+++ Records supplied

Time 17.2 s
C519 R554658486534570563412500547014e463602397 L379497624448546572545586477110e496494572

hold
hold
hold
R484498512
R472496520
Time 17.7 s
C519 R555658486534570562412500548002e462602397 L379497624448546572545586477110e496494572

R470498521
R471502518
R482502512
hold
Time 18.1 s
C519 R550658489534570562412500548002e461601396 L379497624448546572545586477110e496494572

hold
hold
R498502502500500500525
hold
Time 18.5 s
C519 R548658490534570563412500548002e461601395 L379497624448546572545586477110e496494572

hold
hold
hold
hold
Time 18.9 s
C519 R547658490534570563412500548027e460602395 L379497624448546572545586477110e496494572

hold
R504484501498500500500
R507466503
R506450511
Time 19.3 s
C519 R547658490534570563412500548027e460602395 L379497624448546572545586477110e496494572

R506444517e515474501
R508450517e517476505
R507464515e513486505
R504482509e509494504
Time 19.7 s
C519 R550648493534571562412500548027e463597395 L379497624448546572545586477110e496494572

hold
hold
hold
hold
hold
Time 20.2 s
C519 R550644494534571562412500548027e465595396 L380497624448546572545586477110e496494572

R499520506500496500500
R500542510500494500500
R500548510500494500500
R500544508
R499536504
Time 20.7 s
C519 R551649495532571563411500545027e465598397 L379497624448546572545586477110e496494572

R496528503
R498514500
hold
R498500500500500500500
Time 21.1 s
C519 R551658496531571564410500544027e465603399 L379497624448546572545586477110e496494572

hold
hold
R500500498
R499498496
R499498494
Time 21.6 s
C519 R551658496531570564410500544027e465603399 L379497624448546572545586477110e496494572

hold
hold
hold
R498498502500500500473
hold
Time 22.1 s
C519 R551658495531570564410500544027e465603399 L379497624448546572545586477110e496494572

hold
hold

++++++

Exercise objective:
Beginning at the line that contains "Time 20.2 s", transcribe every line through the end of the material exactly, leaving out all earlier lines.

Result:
Time 20.2 s
C519 R550644494534571562412500548027e465595396 L380497624448546572545586477110e496494572

R499520506500496500500
R500542510500494500500
R500548510500494500500
R500544508
R499536504
Time 20.7 s
C519 R551649495532571563411500545027e465598397 L379497624448546572545586477110e496494572

R496528503
R498514500
hold
R498500500500500500500
Time 21.1 s
C519 R551658496531571564410500544027e465603399 L379497624448546572545586477110e496494572

hold
hold
R500500498
R499498496
R499498494
Time 21.6 s
C519 R551658496531570564410500544027e465603399 L379497624448546572545586477110e496494572

hold
hold
hold
R498498502500500500473
hold
Time 22.1 s
C519 R551658495531570564410500544027e465603399 L379497624448546572545586477110e496494572

hold
hold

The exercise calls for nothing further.